What do Sir Winston Churchill, Bobby Soderstrom, Ernest Hemingway, John Dos Passos, Virginia Woolf, Thomas Jefferson, Donald Rumsfeld, Vladimir Nabakov, Ben Franklin, Leonardo da Vinci and Treehugger founder Graham Hill have in common?

They all worked, standing up. I’ve now joined the ranks, at least half-time—there’s plenty of problems associated with being on your feet, too much, so I split my time between my eco desk and, seriously, standing in my stairwell with my laptop perched, a bit precariously, on top of a bannister.

Via Treehugger:

The Canadian Centre for Occupational Health and Safety suggests that working in a standing position can cause health problems of its own.

“Working in a standing position on a regular basis can cause sore feet, swelling of the legs, varicose veins, general muscular fatigue, low back pain, stiffness in the neck and shoulders, and other health problems. These are common complaints among sales people, machine operators, assembly-line workers and others whose jobs require prolonged standing.”…But most knowledge workers don’t have to stand in one position all day. Jamis at 37 Signals says it gives him greater clarity of thought.

~

Excerpts via the NY Times:

…[even among] healthy people who exercise regularly, those who sit the most during the rest of the day have larger waists and worse profiles of blood pressure and blood sugar than those who sit less…

…sitting is one of the most passive things you can do.
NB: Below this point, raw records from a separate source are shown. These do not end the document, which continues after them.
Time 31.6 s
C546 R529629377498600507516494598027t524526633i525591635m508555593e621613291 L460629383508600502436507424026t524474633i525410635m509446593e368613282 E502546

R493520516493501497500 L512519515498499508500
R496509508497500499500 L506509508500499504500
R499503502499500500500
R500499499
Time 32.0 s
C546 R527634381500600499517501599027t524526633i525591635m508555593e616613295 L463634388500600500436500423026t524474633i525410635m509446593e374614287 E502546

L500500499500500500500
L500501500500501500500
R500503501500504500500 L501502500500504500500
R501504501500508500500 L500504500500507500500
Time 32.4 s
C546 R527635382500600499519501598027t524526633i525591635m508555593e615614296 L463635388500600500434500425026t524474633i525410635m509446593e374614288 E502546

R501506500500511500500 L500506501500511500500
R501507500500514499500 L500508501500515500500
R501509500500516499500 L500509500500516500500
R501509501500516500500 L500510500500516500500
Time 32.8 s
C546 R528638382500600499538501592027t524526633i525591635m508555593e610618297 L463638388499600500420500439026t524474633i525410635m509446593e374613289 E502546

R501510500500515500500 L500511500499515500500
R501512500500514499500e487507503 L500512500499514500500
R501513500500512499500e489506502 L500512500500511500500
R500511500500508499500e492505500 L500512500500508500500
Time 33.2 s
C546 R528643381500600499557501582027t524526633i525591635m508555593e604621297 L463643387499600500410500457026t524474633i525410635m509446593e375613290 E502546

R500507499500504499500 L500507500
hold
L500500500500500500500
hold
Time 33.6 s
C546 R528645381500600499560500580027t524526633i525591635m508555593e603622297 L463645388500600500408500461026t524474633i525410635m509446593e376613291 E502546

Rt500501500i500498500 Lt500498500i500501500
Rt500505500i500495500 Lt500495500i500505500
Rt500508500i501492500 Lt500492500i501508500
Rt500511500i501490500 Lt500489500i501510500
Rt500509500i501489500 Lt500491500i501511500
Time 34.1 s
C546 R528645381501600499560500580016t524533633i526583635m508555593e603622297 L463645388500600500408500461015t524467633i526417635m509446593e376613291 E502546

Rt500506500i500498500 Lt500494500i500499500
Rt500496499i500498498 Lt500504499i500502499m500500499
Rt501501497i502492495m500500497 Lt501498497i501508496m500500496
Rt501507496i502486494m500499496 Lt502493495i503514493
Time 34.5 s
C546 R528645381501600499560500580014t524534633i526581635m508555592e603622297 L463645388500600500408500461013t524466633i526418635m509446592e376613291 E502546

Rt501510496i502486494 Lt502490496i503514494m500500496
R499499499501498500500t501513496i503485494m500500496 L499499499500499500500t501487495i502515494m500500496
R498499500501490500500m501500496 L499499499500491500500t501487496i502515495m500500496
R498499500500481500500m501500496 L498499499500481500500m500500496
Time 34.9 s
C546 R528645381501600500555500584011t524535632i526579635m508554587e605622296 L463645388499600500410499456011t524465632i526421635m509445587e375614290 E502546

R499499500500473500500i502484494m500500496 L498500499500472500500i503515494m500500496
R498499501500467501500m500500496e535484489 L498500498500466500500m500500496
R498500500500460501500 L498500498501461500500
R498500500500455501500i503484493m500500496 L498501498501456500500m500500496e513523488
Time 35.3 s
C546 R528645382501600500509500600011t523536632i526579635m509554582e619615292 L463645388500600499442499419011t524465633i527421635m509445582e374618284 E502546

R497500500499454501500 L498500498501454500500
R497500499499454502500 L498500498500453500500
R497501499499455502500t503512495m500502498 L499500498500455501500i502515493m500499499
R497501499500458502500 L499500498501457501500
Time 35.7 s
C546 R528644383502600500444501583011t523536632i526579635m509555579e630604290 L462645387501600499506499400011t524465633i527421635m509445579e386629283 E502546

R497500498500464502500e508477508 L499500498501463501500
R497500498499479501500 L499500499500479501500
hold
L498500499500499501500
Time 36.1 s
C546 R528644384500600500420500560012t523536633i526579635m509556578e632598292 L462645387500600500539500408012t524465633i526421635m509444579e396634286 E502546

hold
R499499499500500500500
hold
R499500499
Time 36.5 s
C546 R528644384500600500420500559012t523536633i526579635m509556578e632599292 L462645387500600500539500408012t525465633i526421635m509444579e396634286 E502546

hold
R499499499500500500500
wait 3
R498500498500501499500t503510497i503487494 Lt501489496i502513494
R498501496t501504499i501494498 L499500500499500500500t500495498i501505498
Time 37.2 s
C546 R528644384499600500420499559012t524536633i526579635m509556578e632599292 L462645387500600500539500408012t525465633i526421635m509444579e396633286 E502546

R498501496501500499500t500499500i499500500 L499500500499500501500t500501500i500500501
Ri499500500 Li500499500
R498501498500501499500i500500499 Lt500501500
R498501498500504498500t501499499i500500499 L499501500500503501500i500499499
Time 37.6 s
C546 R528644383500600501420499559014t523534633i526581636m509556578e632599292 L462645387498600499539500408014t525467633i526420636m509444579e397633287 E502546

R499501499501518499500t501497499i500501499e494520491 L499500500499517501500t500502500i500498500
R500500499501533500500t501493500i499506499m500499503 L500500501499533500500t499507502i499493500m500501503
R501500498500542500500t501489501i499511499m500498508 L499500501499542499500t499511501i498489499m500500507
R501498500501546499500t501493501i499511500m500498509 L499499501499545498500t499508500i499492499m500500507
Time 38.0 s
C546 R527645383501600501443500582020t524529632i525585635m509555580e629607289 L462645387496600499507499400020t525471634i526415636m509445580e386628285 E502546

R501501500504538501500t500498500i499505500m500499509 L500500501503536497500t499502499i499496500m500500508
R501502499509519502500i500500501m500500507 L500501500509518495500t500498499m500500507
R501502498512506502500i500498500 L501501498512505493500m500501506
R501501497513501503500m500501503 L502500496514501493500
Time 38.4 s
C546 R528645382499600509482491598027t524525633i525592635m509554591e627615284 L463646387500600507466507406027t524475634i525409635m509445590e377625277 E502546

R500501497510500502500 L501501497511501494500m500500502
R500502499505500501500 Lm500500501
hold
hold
You burn more energy by chewing gum or fidgeting than you do sitting still in a chair. Compared to sitting, standing in one place is hard work. To stand, you have to tense your leg muscles, and engage the muscles of your back and shoulders; while standing, you often shift from leg to leg. All of this burns energy…

…when you sit, a crucial part of your metabolism slows down…

And so, that rare article I read, and share on elephant, that changes my own habits. I’m a standing man, from here on out.